Генриетта Горвиц, около 1890 г.

В поисках смысла жизни

Как медленно подползал страшный двадцатый век! Время катилось неспешно. Мысль не поспевала за ежедневными впечатлениями. Было их ровно столько, сколько в соответствии с ритмом жизни мог вместить ум. Поэтому, наверное, с такой интенсивностью память удерживала краски, форму — сам вкус событий. Как выразительно описывает бабушка свое долгое девичество: занятия, развлечения, веселые поездки за город, бесчисленные заграничные путешествия, красивые наряды. Воображение рисует силуэты платьев, я ощущаю прикосновение полосатых материй из льна и полотна, слышу звук ребяческих голосов и стук деревянных молотков, ударяющих по мячу во время игры в крокет на даче. Девушки в окружении молодых людей. Те обольстительно улыбаются. С какими-то неясными намерениями. Им доверять нельзя. Но как притягательны эти взгляды, комплименты, заигрывания.

Хоть не спешила с замужеством, но и не была равнодушной к мужской красоте. В доме, где столько барышень на выданье, царит атмосфера чувственного и любовного томления, такое не могло не действовать.
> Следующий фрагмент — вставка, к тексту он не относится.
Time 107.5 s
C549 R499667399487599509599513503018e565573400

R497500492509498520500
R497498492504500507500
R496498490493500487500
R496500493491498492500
В ее воспоминаниях не раз появляются мужчины. Еще в пансионе она испытывала склонность изучать чудесные голубые глаза, орехового цвета усы и пунцовые сочные губы учителя математики Эдварда Гласса. С гордостью описывает ухаживания в Чехочинеке студента политехники в Цюрихе Арнольда Тейхфельда, ставшего предметом ее первых девических воздыханий. А позже ее внимание привлек немец из Норымберги Адольф Вертхаймер, партнер Бейлина, мужа сестры, молодой, видный, светский господин, охотно посещавший дом, где столько красивых девушек, и гостеприимно принимавшийся матерью, которая видела в нем возможного зятя. Сидя за ужином рядом с Яниной, он под столом гладил ей руку, а она, откровенничая в воспоминаниях с обезоруживающей искренностью, не отнимала руки: ей это было даже приятно. Позднее выяснилось, что Адольф — баламут, ухаживавший за несколькими девушками сразу. Поймав с поличным — обнимавшимся с рыжеволосой Генриеттой, его навсегда отлучили от дома.